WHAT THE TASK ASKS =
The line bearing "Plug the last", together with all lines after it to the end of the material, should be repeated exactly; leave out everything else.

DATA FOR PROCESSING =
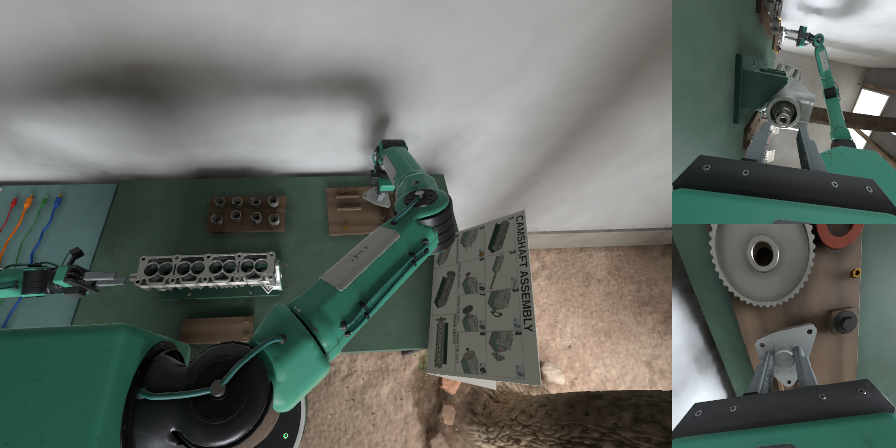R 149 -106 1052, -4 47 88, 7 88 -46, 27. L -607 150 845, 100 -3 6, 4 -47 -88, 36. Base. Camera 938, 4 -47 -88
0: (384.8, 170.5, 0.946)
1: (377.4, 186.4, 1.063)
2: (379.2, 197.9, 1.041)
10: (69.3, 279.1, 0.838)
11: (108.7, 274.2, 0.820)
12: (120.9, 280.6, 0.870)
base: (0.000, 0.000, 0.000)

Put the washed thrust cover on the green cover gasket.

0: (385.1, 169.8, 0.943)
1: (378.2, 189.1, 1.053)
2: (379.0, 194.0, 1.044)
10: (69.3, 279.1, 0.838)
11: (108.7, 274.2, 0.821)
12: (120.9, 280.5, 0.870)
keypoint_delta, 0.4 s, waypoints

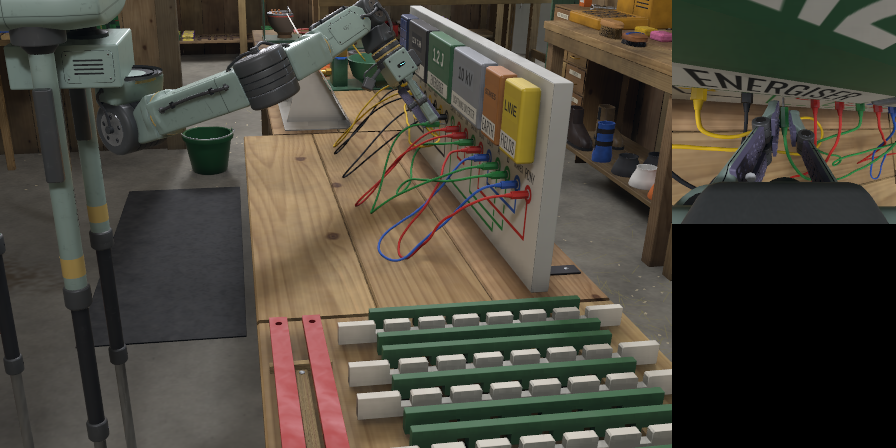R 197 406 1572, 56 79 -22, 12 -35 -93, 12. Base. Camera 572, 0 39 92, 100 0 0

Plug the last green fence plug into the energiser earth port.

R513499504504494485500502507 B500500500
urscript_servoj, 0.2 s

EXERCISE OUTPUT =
Plug the last green fence plug into the energiser earth port.

R513499504504494485500502507 B500500500
urscript_servoj, 0.2 s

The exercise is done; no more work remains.